Everyone wants to be champions. Victory falls to those who desire it the most, though, in both life and hackathons. A hackathon is an ultimate test of skills and stamina, with little time to solve problems and submit prototypes.

In order to win  hackathons, here is what you can do:

Tip 1: Make a winning plan

Be clear about your reason for participating in the hackathon. To win, be hungry. Plan and train in advance for the hackathon. Set up some models, repositories for GitHub and modules that can help create faster prototypes. Do your analysis, review APIs, and go through applications for samples. Brainstorm with your team if the theme or subject is available in advance. Be prepared to incorporate realistic concepts that can be easily implemented.

Furthermore, run a mock hackathon a week before the competition. Act as a team together and get to know your teammates well. Know the strengths and limitations of your squad. Find out how to fairly allocate jobs. Work on any particular issues you are facing. Decide on a channel of contact to share files and messages.

Tip 2: Set up a repository on GitHub

To build your product, set up a repository on GitHub. To help the team create new functionality, use the function divisions.

Make sure to follow best practices for Git/Github: https://www.youtube.com/watch?v=dkyHhd9Ot3k

Tip 3: Create a good team

The simple component is preparation. Performance is based on the execution of plans. It takes a team effort to get ideas adopted. It is easier to work under pressure and build something cool, very quickly, when team members have good chemistry.

Team up with colleagues who you have a strong friendship with. If you have mates from previous hackathons, you can even get them aboard. Be ready in advance with your presentation if there is a chance to present your idea and shape your team. With a simple and succinct summary, clarify your idea.

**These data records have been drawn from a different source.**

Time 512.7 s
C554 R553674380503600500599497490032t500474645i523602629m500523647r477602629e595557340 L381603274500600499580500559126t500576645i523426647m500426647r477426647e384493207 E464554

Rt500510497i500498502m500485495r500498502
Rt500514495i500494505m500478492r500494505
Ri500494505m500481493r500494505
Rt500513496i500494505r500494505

Look for the skills you need to develop the prototype when developing the team. A successful team has individuals from different fields and backgrounds, such as architecture, creation of frontends, creation of backends, business development, etc. Based on their area of expertise, delegate tasks specifically to all. Finally, to complete your squad, pick a good leader. Pick someone who is good at quickly making choices.


Tip 4: Focus on the user and use cases

Any of the proposals for the hackathon are not perfect. You won’t have the time to execute anything you’re doing in a hackathon either. Filter them based on the value they have, after generating ideas. Think like an owner of a product and strive to create a minimum viable product (MVP). Focus on the key statement of the problem: Who is the end-user? What’s your assumption? What problems do you solve for them?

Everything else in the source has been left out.